The matrix in Figure 3-1 illustrates the diversity of control requirements and benefits, for SPC/H depending on roles and solar power source. In all cases there are preconditions of tariffs, incentives, messaging, control technologies and house quality, for each of which there will be a range of possibilities depending on application. The vertical purple bands indicate how control may be the responsibility for one of three possible actors: the householder, the network business, or a third party that would interface with and bundle a group of households. The benefits are different for each of these roles, and will differ depending if the power is from a householder’s own rooftop PV, or is from excess grid capacity, as shown in the green horizontal bands. There are also benefits that would be experienced beyond these roles in the broader community, shown in the matrix as community benefits spanning the full width.
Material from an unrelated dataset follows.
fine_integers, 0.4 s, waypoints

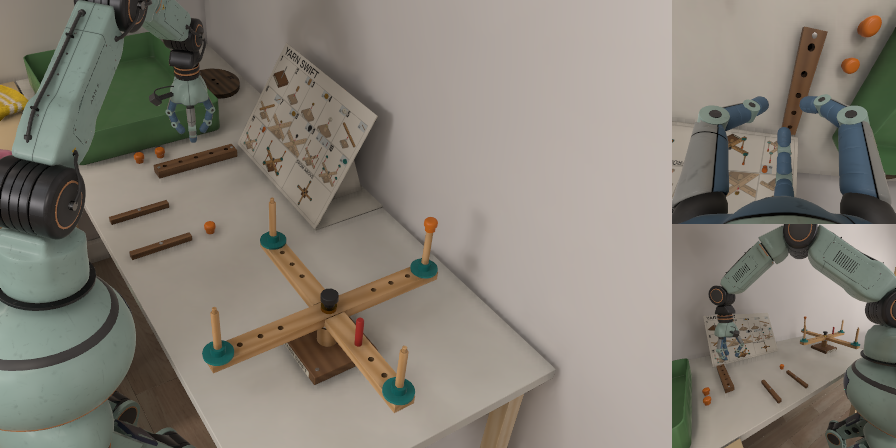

These are expected to be reduced household electricity costs particularly helping those in fuel poverty to improve their thermal comfort and thus health and well-being, and a reduction in barriers to installing rooftop PVs and feeding to the grid.
Figure 3-1. Complexity in solar pre-cooling
The alignment of solar availability with residential cooling requirements has generated large-scale interest in the development of solar assisted comfort cooling technologies across the world. The intersection of decarbonising the energy sector and rapidly increasing global cooling demand due to increased economic prosperity in tropical countries is a global driver of accelerating this technology development [14]. However, residential solar assisted cooling is still an emerging opportunity to reduce electricity demand from the grid and improve the energy footprint of the built environment. The literature scan below is focused on the status of solar pre-cooling that is suitable for residential applications and identified technology and market status in Australia.